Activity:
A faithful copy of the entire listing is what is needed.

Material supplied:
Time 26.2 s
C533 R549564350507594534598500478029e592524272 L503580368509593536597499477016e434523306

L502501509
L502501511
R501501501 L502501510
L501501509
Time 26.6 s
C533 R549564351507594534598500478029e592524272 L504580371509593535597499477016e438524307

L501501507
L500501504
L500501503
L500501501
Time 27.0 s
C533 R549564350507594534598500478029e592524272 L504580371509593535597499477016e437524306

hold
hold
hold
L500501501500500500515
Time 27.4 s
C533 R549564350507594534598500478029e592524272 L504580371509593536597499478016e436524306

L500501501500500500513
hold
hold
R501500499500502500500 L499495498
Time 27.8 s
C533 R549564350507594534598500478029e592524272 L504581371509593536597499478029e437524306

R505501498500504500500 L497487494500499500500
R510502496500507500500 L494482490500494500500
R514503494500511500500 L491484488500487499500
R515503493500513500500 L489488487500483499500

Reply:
Time 26.2 s
C533 R549564350507594534598500478029e592524272 L503580368509593536597499477016e434523306

L502501509
L502501511
R501501501 L502501510
L501501509
Time 26.6 s
C533 R549564351507594534598500478029e592524272 L504580371509593535597499477016e438524307

L501501507
L500501504
L500501503
L500501501
Time 27.0 s
C533 R549564350507594534598500478029e592524272 L504580371509593535597499477016e437524306

hold
hold
hold
L500501501500500500515
Time 27.4 s
C533 R549564350507594534598500478029e592524272 L504580371509593536597499478016e436524306

L500501501500500500513
hold
hold
R501500499500502500500 L499495498
Time 27.8 s
C533 R549564350507594534598500478029e592524272 L504581371509593536597499478029e437524306

R505501498500504500500 L497487494500499500500
R510502496500507500500 L494482490500494500500
R514503494500511500500 L491484488500487499500
R515503493500513500500 L489488487500483499500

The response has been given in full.